As idas e vindas na história dos direitos
reprodutivos
Segundo Roth, a história dos direitos reprodutivos
está repleta de idas e vindas. Atualmente, apesar dos avanços citados por
Teixeira, há mulheres morrendo por falta de assistência adequada ao parto e
questões relacionadas ao direito ao aborto terapêutico. No Brasil, a prática é
permitida em casos de estupro, anencefalia e risco de vida para a mulher.

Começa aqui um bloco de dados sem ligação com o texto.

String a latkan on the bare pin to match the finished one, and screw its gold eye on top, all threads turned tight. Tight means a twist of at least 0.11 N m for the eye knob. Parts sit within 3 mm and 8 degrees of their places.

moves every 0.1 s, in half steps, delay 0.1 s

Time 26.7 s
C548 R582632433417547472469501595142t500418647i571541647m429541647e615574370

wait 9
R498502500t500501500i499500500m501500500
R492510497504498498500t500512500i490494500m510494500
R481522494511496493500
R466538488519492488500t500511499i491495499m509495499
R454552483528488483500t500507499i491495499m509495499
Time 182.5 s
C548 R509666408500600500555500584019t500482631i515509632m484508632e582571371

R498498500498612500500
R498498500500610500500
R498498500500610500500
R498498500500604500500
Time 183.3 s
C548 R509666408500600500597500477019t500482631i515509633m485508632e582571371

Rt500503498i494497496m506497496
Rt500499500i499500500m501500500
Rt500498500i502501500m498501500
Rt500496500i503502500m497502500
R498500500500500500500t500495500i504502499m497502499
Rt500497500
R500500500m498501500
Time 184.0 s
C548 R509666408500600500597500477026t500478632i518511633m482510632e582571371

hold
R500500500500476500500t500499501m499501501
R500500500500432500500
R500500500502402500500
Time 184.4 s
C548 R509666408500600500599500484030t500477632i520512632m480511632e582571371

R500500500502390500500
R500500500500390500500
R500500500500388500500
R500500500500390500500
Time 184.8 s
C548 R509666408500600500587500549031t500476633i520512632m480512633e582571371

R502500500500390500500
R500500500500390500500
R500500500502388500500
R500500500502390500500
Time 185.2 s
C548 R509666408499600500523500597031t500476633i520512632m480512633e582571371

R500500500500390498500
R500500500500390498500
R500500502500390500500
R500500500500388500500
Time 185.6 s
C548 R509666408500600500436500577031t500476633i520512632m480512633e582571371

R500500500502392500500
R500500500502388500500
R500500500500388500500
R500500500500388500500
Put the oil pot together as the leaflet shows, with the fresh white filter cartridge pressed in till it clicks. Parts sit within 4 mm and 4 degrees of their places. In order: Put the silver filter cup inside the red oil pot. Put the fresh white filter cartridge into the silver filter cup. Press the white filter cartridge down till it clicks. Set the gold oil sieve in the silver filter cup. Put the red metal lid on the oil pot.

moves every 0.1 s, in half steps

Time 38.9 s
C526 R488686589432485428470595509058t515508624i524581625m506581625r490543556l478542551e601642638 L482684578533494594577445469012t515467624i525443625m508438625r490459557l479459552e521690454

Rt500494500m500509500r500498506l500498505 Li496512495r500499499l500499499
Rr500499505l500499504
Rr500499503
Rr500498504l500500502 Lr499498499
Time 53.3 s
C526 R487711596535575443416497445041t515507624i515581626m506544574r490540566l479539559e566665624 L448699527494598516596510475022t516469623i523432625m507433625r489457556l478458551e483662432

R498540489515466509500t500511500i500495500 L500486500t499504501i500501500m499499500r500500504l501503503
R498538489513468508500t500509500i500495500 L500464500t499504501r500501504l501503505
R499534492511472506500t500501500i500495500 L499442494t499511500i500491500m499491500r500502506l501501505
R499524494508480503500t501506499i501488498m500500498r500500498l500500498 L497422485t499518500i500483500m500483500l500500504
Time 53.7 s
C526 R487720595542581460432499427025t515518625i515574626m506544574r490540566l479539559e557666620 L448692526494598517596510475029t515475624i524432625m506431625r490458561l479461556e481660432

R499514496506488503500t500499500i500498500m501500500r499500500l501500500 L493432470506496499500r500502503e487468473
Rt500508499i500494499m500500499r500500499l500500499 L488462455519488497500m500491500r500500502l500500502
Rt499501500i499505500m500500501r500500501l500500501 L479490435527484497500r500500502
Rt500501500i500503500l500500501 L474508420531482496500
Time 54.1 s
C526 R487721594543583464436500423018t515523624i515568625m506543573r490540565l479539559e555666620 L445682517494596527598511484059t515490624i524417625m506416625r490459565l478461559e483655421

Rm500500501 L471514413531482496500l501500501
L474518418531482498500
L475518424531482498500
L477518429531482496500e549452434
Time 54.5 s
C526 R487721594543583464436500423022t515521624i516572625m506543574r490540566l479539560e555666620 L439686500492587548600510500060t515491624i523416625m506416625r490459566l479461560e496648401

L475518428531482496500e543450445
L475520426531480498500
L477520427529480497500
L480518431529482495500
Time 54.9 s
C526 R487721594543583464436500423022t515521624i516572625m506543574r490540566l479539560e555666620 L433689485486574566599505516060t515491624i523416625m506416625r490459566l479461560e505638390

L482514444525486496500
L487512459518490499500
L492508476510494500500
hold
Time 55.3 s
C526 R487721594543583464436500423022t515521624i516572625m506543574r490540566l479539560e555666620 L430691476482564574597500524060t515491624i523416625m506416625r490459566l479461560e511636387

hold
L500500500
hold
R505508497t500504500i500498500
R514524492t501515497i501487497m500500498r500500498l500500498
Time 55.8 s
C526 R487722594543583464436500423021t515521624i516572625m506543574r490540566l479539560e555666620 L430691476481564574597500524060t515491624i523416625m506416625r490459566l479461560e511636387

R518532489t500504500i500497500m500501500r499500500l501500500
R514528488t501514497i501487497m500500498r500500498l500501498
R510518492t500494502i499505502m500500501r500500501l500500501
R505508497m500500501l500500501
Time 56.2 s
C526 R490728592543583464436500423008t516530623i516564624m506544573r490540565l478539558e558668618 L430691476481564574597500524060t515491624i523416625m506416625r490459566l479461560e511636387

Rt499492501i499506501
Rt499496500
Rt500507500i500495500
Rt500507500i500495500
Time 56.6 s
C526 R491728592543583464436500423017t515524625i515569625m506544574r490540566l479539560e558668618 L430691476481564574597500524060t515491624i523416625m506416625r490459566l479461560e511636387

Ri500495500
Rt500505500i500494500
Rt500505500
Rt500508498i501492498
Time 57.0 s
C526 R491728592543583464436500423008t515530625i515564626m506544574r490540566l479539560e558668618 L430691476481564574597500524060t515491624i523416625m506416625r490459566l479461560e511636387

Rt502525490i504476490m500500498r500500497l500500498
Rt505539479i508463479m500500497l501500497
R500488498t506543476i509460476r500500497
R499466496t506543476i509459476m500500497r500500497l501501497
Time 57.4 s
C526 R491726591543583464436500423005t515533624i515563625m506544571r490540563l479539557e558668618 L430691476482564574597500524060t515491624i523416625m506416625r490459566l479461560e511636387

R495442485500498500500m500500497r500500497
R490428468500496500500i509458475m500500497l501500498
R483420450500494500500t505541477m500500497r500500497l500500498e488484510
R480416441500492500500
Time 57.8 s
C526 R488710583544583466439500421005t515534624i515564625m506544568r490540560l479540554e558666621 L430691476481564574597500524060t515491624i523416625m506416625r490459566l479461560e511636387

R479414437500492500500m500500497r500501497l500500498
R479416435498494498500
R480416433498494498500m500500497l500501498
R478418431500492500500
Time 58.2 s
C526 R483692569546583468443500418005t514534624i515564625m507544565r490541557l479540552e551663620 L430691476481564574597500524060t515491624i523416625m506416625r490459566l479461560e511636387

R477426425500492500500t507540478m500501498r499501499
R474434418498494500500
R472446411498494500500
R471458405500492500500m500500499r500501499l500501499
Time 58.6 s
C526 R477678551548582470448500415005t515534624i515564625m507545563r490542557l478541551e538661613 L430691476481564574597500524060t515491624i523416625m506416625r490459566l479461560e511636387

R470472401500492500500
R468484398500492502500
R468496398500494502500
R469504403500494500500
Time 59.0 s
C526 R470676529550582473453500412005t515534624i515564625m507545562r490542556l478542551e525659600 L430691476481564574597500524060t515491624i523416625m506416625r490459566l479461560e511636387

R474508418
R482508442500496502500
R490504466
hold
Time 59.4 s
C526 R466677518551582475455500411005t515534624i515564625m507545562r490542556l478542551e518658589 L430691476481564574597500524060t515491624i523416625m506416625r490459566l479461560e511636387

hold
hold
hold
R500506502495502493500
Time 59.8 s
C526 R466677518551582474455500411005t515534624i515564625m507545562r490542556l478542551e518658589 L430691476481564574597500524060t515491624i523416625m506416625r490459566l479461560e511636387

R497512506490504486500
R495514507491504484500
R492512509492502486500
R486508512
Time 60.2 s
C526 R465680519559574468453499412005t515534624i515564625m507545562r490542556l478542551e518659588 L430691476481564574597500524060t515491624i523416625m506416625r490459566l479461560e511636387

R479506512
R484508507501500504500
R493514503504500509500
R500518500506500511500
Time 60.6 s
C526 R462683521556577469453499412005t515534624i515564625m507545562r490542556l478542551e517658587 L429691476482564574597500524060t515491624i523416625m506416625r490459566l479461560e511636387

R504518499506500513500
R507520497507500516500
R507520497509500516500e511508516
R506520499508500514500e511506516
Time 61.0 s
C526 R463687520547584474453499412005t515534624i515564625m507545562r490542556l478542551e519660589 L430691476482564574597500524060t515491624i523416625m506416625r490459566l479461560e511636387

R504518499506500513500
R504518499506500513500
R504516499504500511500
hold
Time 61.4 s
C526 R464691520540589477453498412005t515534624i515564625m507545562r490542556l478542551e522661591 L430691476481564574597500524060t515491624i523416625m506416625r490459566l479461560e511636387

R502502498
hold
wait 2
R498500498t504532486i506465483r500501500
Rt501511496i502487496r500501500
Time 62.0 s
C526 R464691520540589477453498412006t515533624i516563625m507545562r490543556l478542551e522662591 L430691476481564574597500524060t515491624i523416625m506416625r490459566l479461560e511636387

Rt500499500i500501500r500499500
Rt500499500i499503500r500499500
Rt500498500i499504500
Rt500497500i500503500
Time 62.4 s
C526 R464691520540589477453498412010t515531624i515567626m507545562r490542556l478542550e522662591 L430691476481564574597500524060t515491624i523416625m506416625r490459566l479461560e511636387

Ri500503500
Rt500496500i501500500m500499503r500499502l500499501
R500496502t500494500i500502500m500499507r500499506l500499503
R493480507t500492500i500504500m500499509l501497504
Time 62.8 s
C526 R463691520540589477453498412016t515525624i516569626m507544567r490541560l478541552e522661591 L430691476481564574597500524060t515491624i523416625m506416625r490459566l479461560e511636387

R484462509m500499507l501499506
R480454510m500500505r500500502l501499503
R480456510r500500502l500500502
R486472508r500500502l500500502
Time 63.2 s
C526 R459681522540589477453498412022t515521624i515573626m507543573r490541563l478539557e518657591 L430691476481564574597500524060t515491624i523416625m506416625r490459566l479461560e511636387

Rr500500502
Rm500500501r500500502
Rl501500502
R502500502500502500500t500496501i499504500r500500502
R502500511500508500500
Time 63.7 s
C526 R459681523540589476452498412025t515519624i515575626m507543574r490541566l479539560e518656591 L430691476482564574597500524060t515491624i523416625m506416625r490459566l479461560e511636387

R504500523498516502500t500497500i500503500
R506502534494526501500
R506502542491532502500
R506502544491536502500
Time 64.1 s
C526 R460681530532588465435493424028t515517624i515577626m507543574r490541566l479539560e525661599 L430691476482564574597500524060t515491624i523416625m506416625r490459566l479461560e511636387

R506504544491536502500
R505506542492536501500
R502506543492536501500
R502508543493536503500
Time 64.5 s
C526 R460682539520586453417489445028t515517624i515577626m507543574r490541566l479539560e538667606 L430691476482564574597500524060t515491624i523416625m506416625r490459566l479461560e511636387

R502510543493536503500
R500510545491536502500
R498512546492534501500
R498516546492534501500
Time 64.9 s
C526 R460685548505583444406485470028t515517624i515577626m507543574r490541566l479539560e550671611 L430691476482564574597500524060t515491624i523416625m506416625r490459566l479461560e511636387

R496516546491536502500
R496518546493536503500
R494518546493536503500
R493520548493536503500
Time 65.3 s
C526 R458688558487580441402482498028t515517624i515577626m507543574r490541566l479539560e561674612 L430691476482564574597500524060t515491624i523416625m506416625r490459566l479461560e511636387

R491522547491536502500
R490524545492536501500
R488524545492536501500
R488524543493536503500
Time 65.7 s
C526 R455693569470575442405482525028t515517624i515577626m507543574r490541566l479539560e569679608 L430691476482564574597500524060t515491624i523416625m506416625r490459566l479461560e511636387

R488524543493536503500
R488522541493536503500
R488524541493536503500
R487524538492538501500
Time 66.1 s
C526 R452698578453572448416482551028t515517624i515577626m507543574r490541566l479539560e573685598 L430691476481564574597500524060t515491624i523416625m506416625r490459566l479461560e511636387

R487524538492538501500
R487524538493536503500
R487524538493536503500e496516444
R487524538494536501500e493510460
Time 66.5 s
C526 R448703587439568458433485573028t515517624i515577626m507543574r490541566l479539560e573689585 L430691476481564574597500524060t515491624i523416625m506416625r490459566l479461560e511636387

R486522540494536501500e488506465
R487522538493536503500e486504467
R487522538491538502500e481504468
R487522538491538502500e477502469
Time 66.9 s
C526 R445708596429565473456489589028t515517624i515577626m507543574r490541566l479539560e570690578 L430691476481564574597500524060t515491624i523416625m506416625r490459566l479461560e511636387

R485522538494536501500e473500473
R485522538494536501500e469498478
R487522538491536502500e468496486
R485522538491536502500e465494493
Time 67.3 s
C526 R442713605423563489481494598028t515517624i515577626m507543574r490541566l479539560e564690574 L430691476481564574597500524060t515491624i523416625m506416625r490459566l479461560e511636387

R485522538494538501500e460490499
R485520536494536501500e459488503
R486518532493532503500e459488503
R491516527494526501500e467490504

“Como argumentei em meu livro A
Miscarriage of Justice: women’s reproductive lives and the law in early
twentieth-century Brazil, conforme outros estudiosos como Matthieu de
Castelbajac e Isabel Hentz demonstraram, essa história não é um progresso
linear de um passo 'repressivo' em direção a um futuro 'emancipado'", diz.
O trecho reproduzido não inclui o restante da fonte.